Penile washing directly after sex increased the risk of acquiring HIV: circumcision effective for men in high prevalence populations no protective effect in gay men

Simon Collins, HIV i-Base

Several studies adding to the already important data showing the effectiveness of male circumcision on a population level in areas of high HIV prevalence. The oral session on this subject is available online, and slides are available to download. [1]

Effectiveness, and cost effectiveness is recognised [2, 3], and sessions also focused on how to safely integrate this with other prevention programmes. [4]

Useful data on other aspects of transmission were also detailed at IAS.

Firstly, analysis of an Australian cohorts of gay men did not show circumcision to have a protective or negative impact on risk of HIV tranmission. [5]

This is probably related to the limited numbers of participants who are exclusively active or passive.

A second important study, presented by Frederick Makumbi from Makerere University, Kampala, and colleagues, produced evidence from a sub-study of the Rakai circumcision study, that men who washed their penis immediately after sex (within three minutes) were at significantly higher risk of catching HIV compared to men who didn’t wash, or who delayed washing by at least ten minutes.

This information challenges common sense, and believed sense, and common practice.

2552 HIV-negative uncircumcised men enrolled in the control arm of a male circumcision study were also interviewed about post-coital penile hygiene (washing the penis after sex, use of a dry cloth or washing or both) and the time from intercourse to cleansing after sex.

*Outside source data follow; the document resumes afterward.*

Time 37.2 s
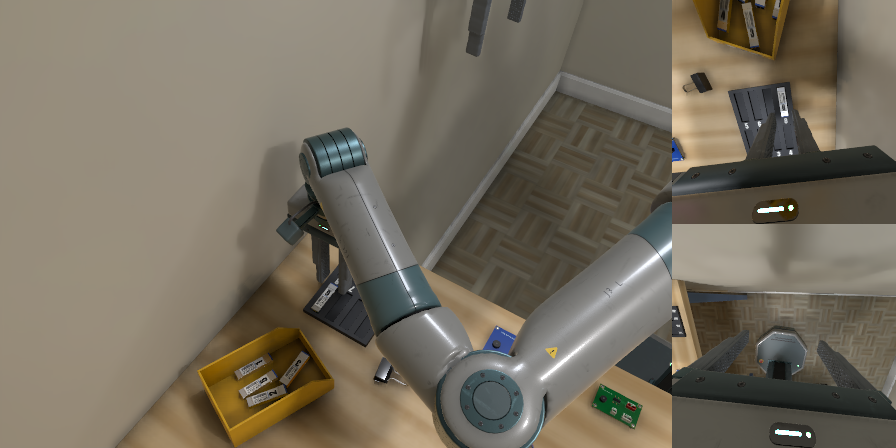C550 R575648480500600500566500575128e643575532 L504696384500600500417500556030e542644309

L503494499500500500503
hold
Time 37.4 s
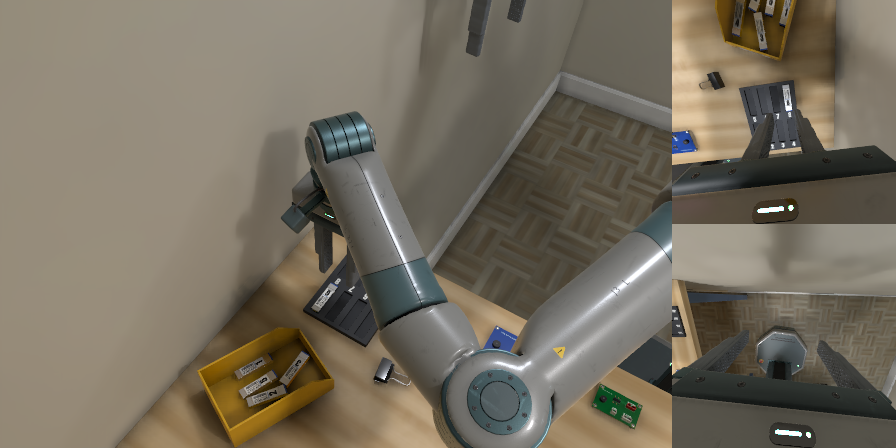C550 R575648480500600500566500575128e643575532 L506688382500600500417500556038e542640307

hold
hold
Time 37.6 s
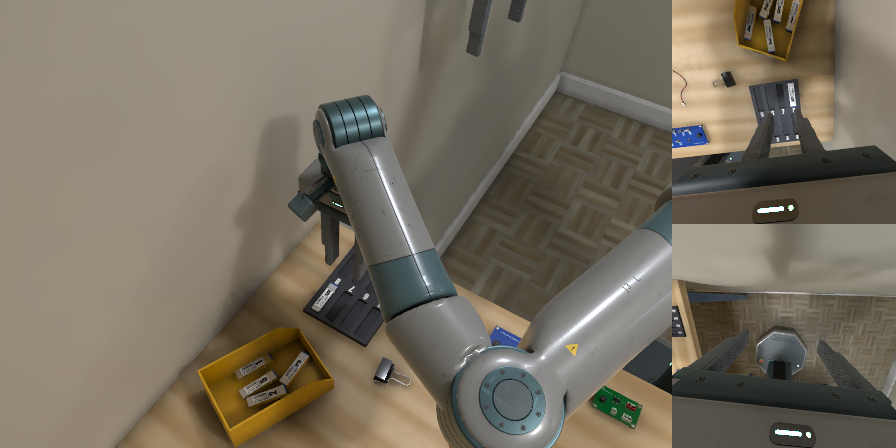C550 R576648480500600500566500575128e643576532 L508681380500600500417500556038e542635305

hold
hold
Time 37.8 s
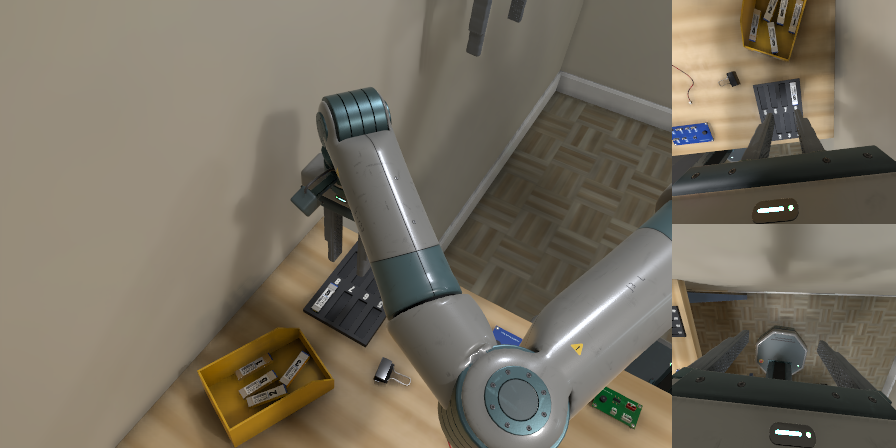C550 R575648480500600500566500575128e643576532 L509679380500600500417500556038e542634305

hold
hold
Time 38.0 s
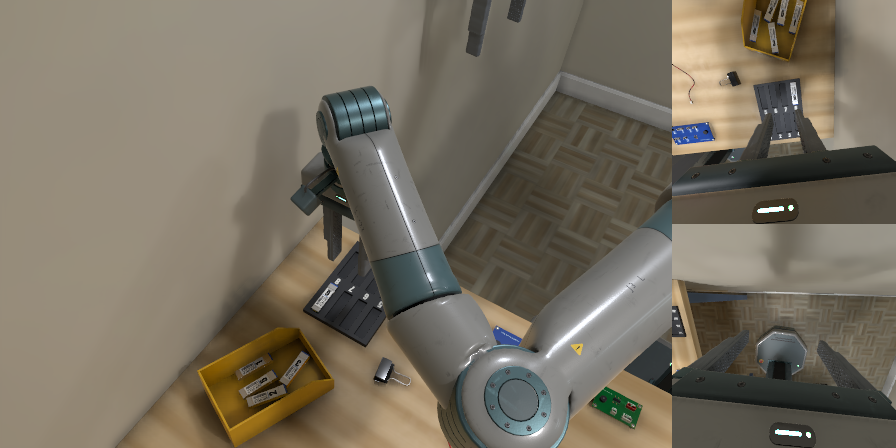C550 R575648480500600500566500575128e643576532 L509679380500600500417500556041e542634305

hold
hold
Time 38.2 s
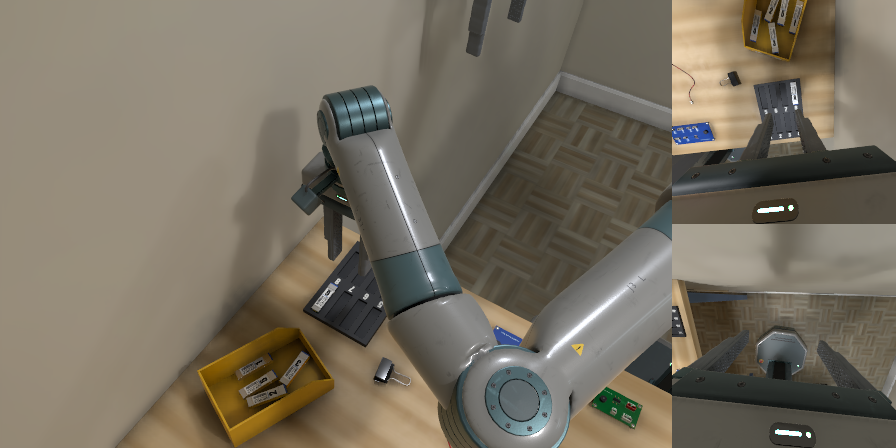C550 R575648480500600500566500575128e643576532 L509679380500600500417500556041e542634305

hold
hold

In almost 4400 follow-up intervals during which men reported being sexually active, men reported post-coital cleansing with all partners in over 80% of occassions. Although HIV incidence among men reporting cleansing with all partners (1.69/100py) compared to those never cleansing (1.22/100py) was higher, this was not statistically significant (adj.RR=1.20; 95%CI: 0.42-3.38). However, among those reporting post-coital cleansing with all partners, 49.2% cleaned within 3 minutes. HIV incidence was significantly higher among those reporting cleansing within 3 minutes (2.32/100 py), compared to those reporting a delay of more than 10 minutes (0.39/100py, adj.RR= 0.13; 95%CI: 0.03 0.54).

HIV incidence was also higher among those reporting washing-alone (2.20/100 py), than those reporting use of a cloth and washing (1.04/100 py) and those using a cloth-alone (0.55/100 py, c2 for trend p=0.0442).

A trend to increased risk with borderline significance was shown with ‘increased wetness’ of washing.

Four mechanisms were proposed to explain these findings:

i) that the acid pH of vaginal secretions may impair HIV survival ii) that the use of water with a neutral pH, may facilitate viral survival and possible infectivity, iii) that washing of any kind, or use of soap, may contribute to micro ulceration that facilitates infection, and iv) that delayed cleansing may reduce viral infectivity by prolonged exposure to acidic vaginal secretions.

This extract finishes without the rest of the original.